Interactive stories are a something I find interesting. I apologize for what follows.
Dear Esther is less of a game, and more of a story. It is interactive, but your actions have no effect on the story. The story is conveyed partially through the narrator, and has some added nuance through details in the scenery.
Heavy Rain is a interactive story, in the sense that there is a story, and your actions affect it. It's certainly the the most well known of those types of games, recently. (Though David Cage et all have a new game coming out next week). The thing is, while it's almost certainly the game with the best production quality, it's not particularly great. In Heavy Rain, you don't make meaningful choices. One could argue that you don't make choices at all.

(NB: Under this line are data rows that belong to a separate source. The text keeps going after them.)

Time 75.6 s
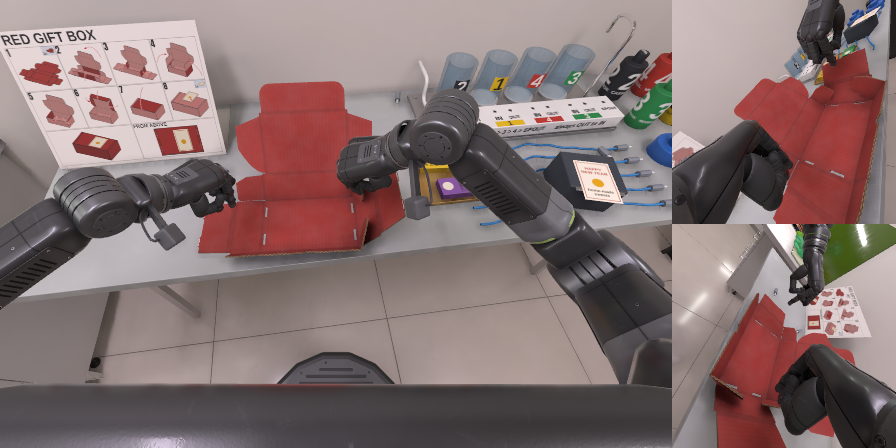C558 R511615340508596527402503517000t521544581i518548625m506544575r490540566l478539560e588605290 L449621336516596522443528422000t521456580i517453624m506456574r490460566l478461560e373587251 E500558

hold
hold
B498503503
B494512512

During the game, you look for clues. Roughly, the plot of the game is that you look for clues, you find them or you fail to, and then you go look for another clue, until time runs out and the game wraps up and ends. It's not presented to you as a choice. You need to find the kid, and you need clues to do that. There's no reason you would want to purposefully miss a clue, so the only way that happens is when you screw up. The most important "choices" you make aren't choices, they're just penalties for overlooking something or screwing up a quick-time event.
In a linear story, each plot point leads to the next. e.g. P1 -> P2 -> P3, until the end of the book. In an interactive story, the plot branches, obviously. The more choices a player has, the more interactive the story appears. The problem is, we can't actually give the player infinite choices, since obviously it's impossible to write code to deal with every possible choice a player may make. We don't have anything that can handle the interactions necessary to make the game a sandbox and let the player run wild. Instead, you end up with things like Mass Effect, where the game tracks things like your reputation, previous dialog choices with NPCs, etc. They try to make NPCs react to you in an interactive and organic way, but your interactions are still governed by the limitations of the game.

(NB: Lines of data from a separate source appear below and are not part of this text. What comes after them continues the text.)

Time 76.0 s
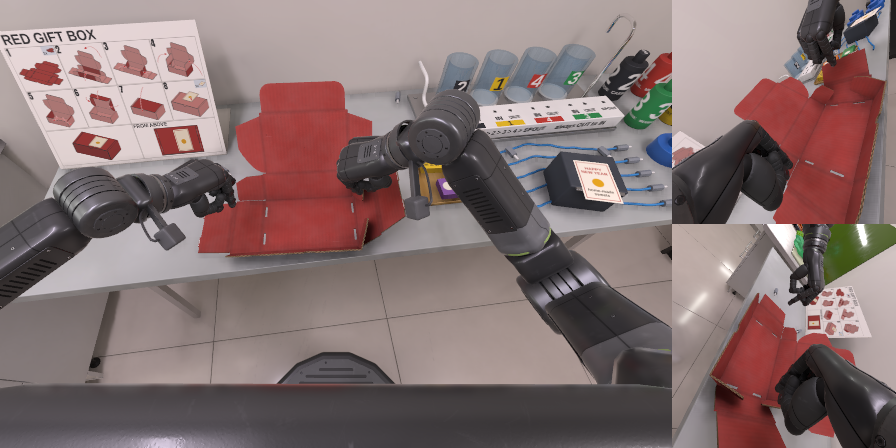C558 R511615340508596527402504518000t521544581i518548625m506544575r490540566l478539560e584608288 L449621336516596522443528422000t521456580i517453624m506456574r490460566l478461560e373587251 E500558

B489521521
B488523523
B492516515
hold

Convergence is a trick used to give the illusion of choice. Rather than write several different plots, for each choice you make, the authors will write a few lines of dialog seperately for the choice you made, and then throw you back into the same plot line as everyone else. If, say, you choose to kill the sympathetic antagonist mini-boss, you get a line about how he had it coming, and if you spare his life, you get some line about how merciful and compassionate you are. And then the plot progresses. The longer the game lets you believe the plot is solely about the outcome of your choice, the plot feels interactive. Often you can see this in plot missions:
I'm sure you're also familiar with stories with multiple endings. Choose your own adventure books have them, the movie Clue has them, binary morality system games like Infamous have them. They change the narrative of the fiction, but they don't always do a great job at making it interactive. For example, right at the end of the game, Bastion had a choice. It changed the outcome of the story, sure, but it was a little lazy: nothing you did up to that point affected the outcome. No one would call it an interactive story game. Similarly, Infamous gives you an ending based on your morality. If you were evil, you get the evil ending. It feels better, because it's tied to your actions in the game, but it's also not really very interactive: the plot is the same all the way up until that point.

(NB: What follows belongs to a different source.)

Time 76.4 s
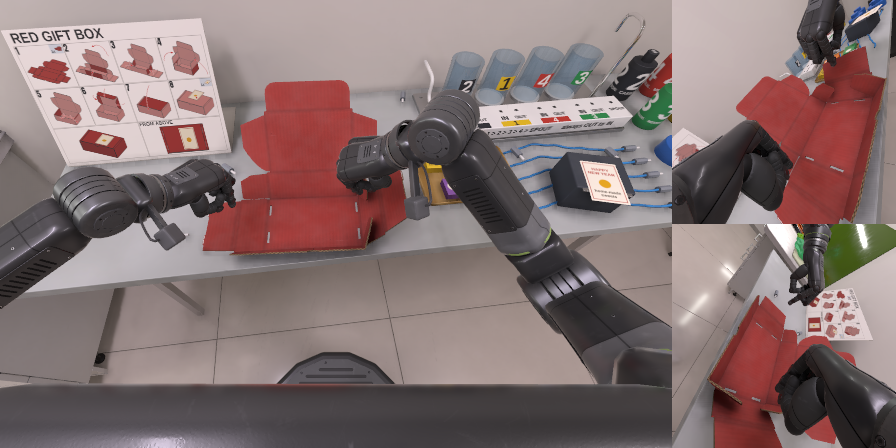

Heavy Rain basically just has multiple endings. All that happens when you fail to find a clue is that the scene ends early and moves you on to the next one. Occasionally, you might skip a future scene or get an extra scene depending on your outcome. It's really an extraordinarily linear game with a few multiple endings (mostly decided on a few quick-time events in the last twenty minutes.)
If you really like interactive stories, you should look to text adventures (often called interactive fiction). [IFComp](www.ifcomp.org) is a good place to start, as is Brass Lantern, and aeontech recommended Emily Short's blog here about a year ago. One of the major reasons modern games don't have many choices is because of the high cost of adding a choice. Writing it, scripting a new cutscene, recording voices all costs money. Interactive fiction have some of the most complex choices, because they don't have to deal with that; the cost to add new choices and new scenes is minimized.
If you're interested in some theory about interactive stories, I'd highly encourage you to read the book Chris Crawford on Interactive Storytelling. I read it sometime when I was in elementary school, for fun, and it's remained one of the more interesting books I've ever read. Here's a review of it.
By the way, no "interactive story game" will ever be as interactive a story as can be told with actual human interaction, such as Dungeons and Dragons or free form role-playing and storytelling.
Façade might come close though, it's probably the closest thing I've seen to organic, unlimited choices, while still being something resembling a game.